Turns out, it's a mess of shopping results, image collages and Wikipedia pages -- and that's just what singer CeeLo Green wanted.

Green is best known for his "Forget You" hit song and as a judge for four seasons on the television singing competition "The Voice." He needed something captivating for his first music video in two years.

So Green turned to director Vania Heymann and the interactive video company Interlude. They created a clip for his new song "Robin Williams" -- a eulogy for several comedians who helped people "laugh the pain away" -- that focuses attention on his lyrics and the comics' digital record that survives them.

Through all the online noise of video, music, tweets and photographs, artists are looking for new ways to make an impression. Interactive videos, with features that involve viewers in how a story is told, not only grab attention but also hold it. Because the new format helps both performers and advertisers reach people growing to expect control over their media with a touch of their fingertips, videos like these may be a glimpse at more of your entertainment to come.

It will "make linear videos look like black-and-white television does to us now," said Brian Harris Frank, an executive at Interlude.

Green's video shows his lyrics being typed into a Google search field as he sings them. Viewers can toggle between four tabs -- one for Web results, one for images, one for shopping and another for video -- to watch how Google responds to the words of the song.

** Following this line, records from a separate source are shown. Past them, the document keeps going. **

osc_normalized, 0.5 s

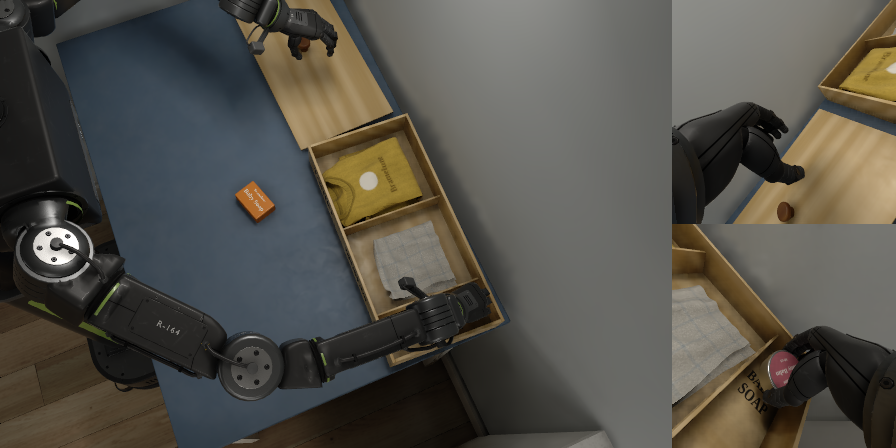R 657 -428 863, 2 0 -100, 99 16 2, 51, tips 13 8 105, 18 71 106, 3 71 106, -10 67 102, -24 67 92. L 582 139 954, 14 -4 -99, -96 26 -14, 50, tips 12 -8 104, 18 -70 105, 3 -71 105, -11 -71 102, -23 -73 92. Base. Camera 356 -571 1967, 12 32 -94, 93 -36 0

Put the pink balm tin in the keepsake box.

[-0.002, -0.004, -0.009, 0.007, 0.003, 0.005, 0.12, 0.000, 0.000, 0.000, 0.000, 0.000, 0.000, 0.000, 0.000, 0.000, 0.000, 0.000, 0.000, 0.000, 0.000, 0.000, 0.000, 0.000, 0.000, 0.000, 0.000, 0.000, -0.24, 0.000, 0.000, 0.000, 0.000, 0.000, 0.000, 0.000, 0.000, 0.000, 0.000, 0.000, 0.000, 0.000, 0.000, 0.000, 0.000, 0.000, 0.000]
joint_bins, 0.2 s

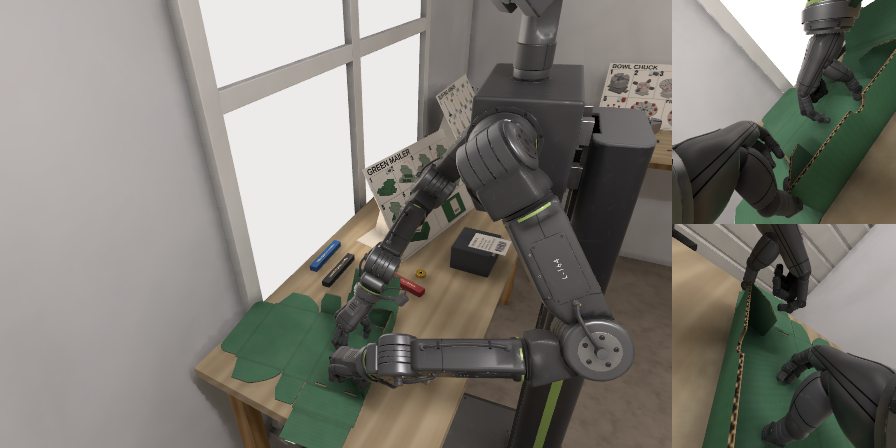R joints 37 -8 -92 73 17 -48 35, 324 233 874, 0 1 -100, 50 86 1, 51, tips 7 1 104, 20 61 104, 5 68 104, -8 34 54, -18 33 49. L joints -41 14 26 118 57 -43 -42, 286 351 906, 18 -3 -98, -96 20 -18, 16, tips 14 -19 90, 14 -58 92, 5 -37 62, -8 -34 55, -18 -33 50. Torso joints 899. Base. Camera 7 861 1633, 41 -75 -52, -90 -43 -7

Some of the results are surreal. The lyric that begins "not being able..." brings up Google autocomplete suggestions of "...to poop? ...to urinate?" Others are poignant. When Green sings Robin Williams' name in the chorus, the comic's grinning face lingers on the screen.

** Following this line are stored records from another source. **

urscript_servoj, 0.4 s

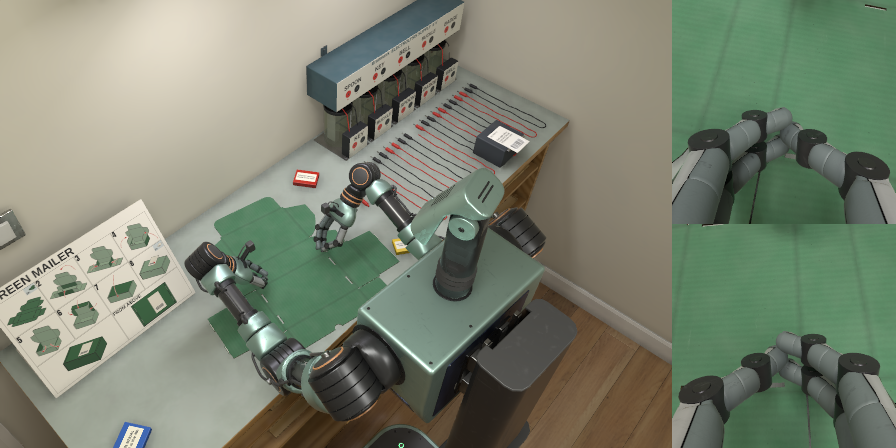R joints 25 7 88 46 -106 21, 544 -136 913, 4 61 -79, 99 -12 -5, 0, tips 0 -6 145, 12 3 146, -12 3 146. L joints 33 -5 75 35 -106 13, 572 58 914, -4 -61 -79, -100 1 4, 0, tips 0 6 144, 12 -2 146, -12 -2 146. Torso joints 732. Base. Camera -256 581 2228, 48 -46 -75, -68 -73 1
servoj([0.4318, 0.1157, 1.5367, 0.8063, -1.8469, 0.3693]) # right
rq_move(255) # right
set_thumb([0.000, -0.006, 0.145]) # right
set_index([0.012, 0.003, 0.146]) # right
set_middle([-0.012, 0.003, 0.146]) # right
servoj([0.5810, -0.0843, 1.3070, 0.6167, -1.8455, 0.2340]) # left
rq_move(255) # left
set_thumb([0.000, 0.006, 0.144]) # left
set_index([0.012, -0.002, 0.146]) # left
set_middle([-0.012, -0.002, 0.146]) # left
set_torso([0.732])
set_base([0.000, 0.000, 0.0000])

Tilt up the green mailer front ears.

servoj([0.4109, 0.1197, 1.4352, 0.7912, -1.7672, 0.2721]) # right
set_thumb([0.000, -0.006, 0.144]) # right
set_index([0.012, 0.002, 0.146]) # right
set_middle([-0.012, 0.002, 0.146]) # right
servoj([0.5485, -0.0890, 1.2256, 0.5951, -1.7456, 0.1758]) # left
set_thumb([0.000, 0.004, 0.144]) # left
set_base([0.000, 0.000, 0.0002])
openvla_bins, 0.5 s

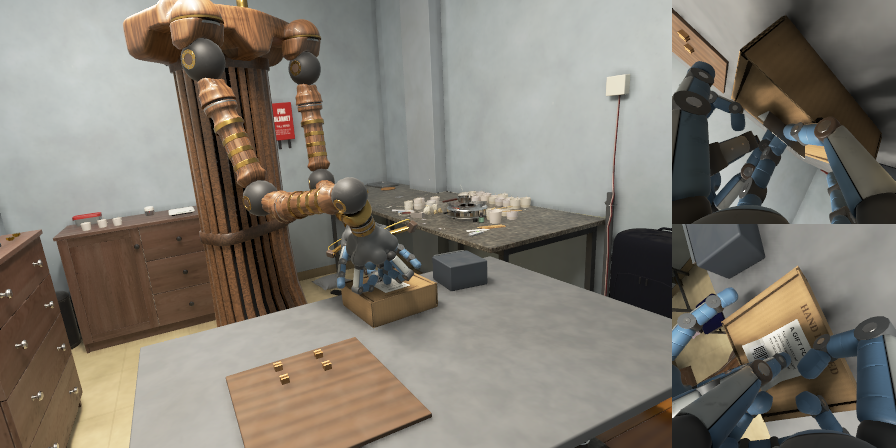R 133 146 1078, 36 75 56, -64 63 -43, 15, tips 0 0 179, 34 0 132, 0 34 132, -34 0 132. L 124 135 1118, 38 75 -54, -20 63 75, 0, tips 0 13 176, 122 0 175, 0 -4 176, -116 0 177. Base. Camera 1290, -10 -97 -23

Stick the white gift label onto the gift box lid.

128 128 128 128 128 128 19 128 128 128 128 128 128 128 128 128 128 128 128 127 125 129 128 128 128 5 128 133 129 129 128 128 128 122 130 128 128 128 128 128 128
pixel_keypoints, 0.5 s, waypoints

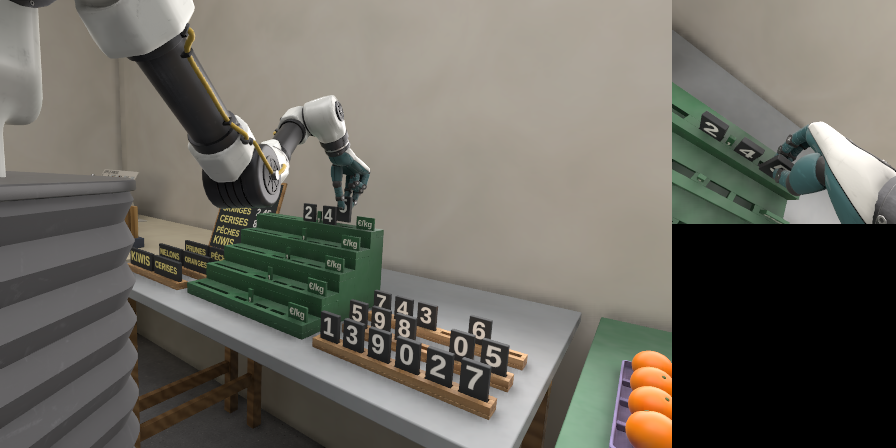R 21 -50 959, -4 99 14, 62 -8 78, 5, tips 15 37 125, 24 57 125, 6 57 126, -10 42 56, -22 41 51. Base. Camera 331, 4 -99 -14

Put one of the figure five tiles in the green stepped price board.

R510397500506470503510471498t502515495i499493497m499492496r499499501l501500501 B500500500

The eye-catching "how'd they do that?" element is on the video results tab. There, the lyrics bring up thumbnails of YouTube clips that skip rapid-fire with each new word typed into the search field. The result is a flipbook effect showing Green lip-syncing the lyrics along with the song.

Creating that effect was deceptively simple, said the video's director, Heymann. Green wore a white shirt while standing in front of a green screen. He lip-synced the song three times, throwing on different shirts, jackets and hats throughout.

"It took 15 minutes," Heymann said.

It's a far cry from the first interactive music video Heymann shot with Interlude, a widely seen revival of Bob Dylan's classic "Like a Rolling Stone." That video -- which allows viewers to flip among 16 channels of different actors and reality-TV stars lip-syncing Dylan's lyrics while going about their normal routines -- meant creating more than an hour and a half of polished footage. Heymann spent two months shooting.

The heavy lifting for Green's video came after filming wrapped. They had to grab stills from his three takes, turn them into YouTube thumbnails showing different backgrounds, and then create a composite that looks as if Green is singing the lyrics. That took two to three weeks.

The result had viewers hooked. Common to many of Interlude's videos, people watched "Robin Williams" all the way through and then stuck with it, either replaying the video, watching an interactive interview with Green or viewing a reimagining of his previous hit song "Forget You" that turns into a memory quiz.

"That's very powerful," said Frank, the Interlude executive. "In a world where everything is moving so quickly and everyone is moving on to the next thing, it gives a song and an artist a chance to get into people's brains."